The hard-vs-other model achieved a macro F1 score of 90.54%, while hard-vs-soft-vs-other model achieved 91.96%. Although this is not a considerable difference, it indicates that it is better to differentiate between soft, hard, and other articles than to merge soft and other articles into one class. Furthermore, this way, we can have one model for both detecting and classifying the hard news articles if we can afford to sacrifice a bit of performance, as opposed to having a separate hard news detector and a separate event detection model for hard news event type classification.

Argument extraction

Here, we present the training details and results for AE models in both sequence labeling and QA-based variants.

Training details

Figure 3 shows a sentence sampled from a DocEE document labeled with arguments at the token level. Recall from Section Methodology that the model we use for sequence labeling is the RoBERTa (Base) transformer with a token classification head, where the event type information is incorporated either explicitly via multiple classification heads or implicitly via event type embeddings. The hyperparameter tuning was performed on the validation set, which consisted of 20% of the training data. The embedding matrix was randomly initialized, and we used a higher learning rate for the parameters making up this matrix than for the PLM backbone parameters. The intuition behind this is that we want the embedding parameters to update faster during training because, unlike PLM parameters, the randomly initialized embeddings do not encode any language knowledge. We experimented with several learning rates and tuned the event embedding matrix dimension. The implicit model was trained on the train split of the DocEE dataset. The learning rate for the embedding matrix parameters and the embedding dimension was optimized via grid search with a fixed seed across runs. The best model from the 10 epochs was picked out based on micro F1 performance on the validation set for each hyperparameter combination. The training setup for the explicit model was identical, except no hyperparameter optimization was performed. To enable explicit training with a batch size higher than one, training examples were grouped into batches by event type. To increase the stochasticity, the batches comprising same-type events in each epoch were randomly shuffled before being passed through the model. Table 3 provides the hyperparameter values for both implicit and explicit sequence labeling models.
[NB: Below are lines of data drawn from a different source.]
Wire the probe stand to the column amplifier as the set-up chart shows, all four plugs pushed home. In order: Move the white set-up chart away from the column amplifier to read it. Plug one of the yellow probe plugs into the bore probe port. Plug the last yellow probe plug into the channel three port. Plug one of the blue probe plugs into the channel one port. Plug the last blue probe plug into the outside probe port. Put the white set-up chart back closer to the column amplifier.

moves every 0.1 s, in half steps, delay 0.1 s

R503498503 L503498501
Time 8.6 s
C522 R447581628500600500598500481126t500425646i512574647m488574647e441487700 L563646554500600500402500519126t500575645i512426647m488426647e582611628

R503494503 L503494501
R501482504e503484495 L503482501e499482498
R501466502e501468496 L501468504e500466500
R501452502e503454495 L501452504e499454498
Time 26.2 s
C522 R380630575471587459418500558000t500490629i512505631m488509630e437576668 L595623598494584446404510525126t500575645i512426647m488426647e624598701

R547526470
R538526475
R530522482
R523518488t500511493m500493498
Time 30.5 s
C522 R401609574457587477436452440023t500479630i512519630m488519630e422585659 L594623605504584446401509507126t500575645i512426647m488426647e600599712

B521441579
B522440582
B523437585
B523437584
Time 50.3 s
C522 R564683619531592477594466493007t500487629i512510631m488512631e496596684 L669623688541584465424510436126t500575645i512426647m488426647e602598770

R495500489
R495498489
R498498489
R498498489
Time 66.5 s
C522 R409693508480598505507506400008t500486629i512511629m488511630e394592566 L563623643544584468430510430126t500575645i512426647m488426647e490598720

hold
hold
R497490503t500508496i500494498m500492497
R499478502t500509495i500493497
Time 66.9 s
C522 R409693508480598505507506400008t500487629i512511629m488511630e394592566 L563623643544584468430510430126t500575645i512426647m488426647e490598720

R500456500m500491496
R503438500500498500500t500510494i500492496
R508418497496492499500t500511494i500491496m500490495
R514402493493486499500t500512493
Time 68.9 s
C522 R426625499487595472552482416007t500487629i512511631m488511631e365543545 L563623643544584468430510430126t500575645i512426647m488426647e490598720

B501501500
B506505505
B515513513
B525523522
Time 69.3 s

Argument extraction sequence labeling on a DocEE example framed as a token-level classification problem.
Figure 3: Argument extraction sequence labeling on a DocEE example framed as a token-level classification problem.
Table 3:
Hyperparameters for implicit and explicit sequence labeling models.
Hyperparameter Implicit sequence labeling Explicit sequence labeling
Epochs 10 10
Batch size 8 8
Learning rate PLM 1e − 5 5e − 5
Learning rate scheduler Multiplicative, factor 0.99 Multiplicative, factor 0.99
Learning rate embedding Grid search over 5 e 5 , 1 e 5 None
Embedding dimension Grid search over 10 , 50 , 100 None
Padding Longest truncated example in batch Longest truncated example in batch
DOI: 10.7717/peerjcs.2355/table-3

For the QA-based AE models, a random sample consisting of 10% of the training set was used as a validation set for early stopping during model training. The batch size was fixed to 64 questions for all models. Because the maximum number of tokens in a question is 18, we reserved 480 tokens for text and 32 tokens for questions. As 99% of arguments contain no more than 25 tokens, we limited the maximum number of tokens per answer to 30. The models were trained using the Adam optimizer (Kingma & Ba, 2014).

Results

The AE pipeline was evaluated in two ways: using ground-truth labels and predicted labels. The former constitutes an idealized setup that we include to determine the ceiling performance of the AE models. In practice, of course, the ground-truth labels are not available, and the second-stage model has to rely on the predictions of the first-stage model. Thus, AE evaluation with predicted event-type labels offers a more realistic performance estimate. The results are shown in Tables 4 and 5 for the DocEE and ASHNEE datasets, respectively.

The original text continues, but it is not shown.